The latest PwC Global Investment Management Survey shows some interesting trends, and follows their first survey three years ago.

Pierre de Villiers, PwC leader of the investment management and real estate unit says that globally the investment management sector will face some challenges but they remain bullish about revenue growth, expecting in the region of 20% over the next three years.

Mark Classen the actuarial specialist at PwC in the investment sector mentioned that distribution was one of the key elements identified as a critical success factor.

The market is going to get more competitive, and there may be some consolidation as was seen in the insurance sector. Money making skills are key, and marketing skills will also come to the fore.

According to De Villiers, their survey covered 80 investment management organizations with assets of around $9 trillion, including 20 local asset managers, and those CEOs interviewed say that there are several challenges they face: portfolio management, product development, distribution, and cost of compliance, risk management and remuneration.

Drilling down slightly the local CEOs identified the recruiting and retaining the best employees, as a key industry challenge in the future, followed by the scalability of their existing platforms, technology developments, and to a lesser extent additional customer reporting requirements.

The local managers highlighted one of their three key objectives as being increasing the distribution of their existing product range into existing markets, while people retention and entry into new markets followed.

The regulatory environment was also analysed and it appears that most asset managers believe that the regulators are out of touch with the current business environment and its demands.
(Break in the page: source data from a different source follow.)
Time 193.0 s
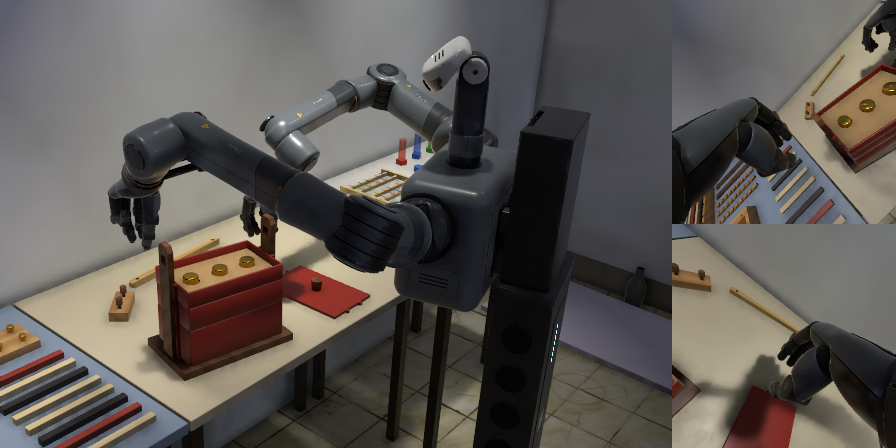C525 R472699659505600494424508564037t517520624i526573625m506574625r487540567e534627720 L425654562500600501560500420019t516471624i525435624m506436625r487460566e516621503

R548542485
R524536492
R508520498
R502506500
The majority did agree that the industry was comprehensively regulated.

On the other hand they also say that there is an inconsistent application of regulation within their sector, although they do admit that increased regulation has improved consumer confidence. Internationally there is far more pressure on the managers than there is currently in SA.

The age old debate of performance and the winning and loosing of mandates was also highlighted. Two of the main reasons given for winning mandates were past performance and the investment process quality. Past performance was also one of the main reasons that mandates were lost, and to a lesser extent the investment process quality also led to some losses.

Interestingly enough it appears that brand image, product innovation and price, to a lesser extent also played a role. Claasen wondered how one goes about creating a brand in the asset management space?

On the retail front investment performance led to increased sales, as did the quality of distribution arrangements and brand image played a role. In terms of decreased sales investment performance played a role as did distributor remuneration and the breadth of the product range.

Andre Swart at PwC says the issue of outsourcing was also raised with the South African respondents saying that their expectations had been generally met, although there was some disappointment in some areas, with most agreeing to outsource their back office functions and maintaining their front facing functions. Client reporting, finance and investment reporting were the three areas highlighted.

Outsourcing was also seen as a business imperative. Investor admin and servicing and fund accounting were the key areas, while many said that they wouldn't go off-shore. SA is a lower cost base than what would be found internationally.

Having said that the market for offshore business, locally will happen indirectly via third party providers, although there is some competition coming from the Far East, says Swart.

Turning to GIPS - half of the South African asset managers surveyed said that they had adopted Global Investment Performance Standards (GIPS), 10% had adopted the local version, with 35% saying that they hadn't, but planned to do so in the future, with a significant portion of their international compatriots (11%) saying that they didn't plan to adopt GIPS at all.

On the question of compliance and risk management for the local investment managers, there appears to be a positive response in general, with improvements needed in the chief compliance office function, the oversight of outsourced relationships, and compliance with investment management contracts.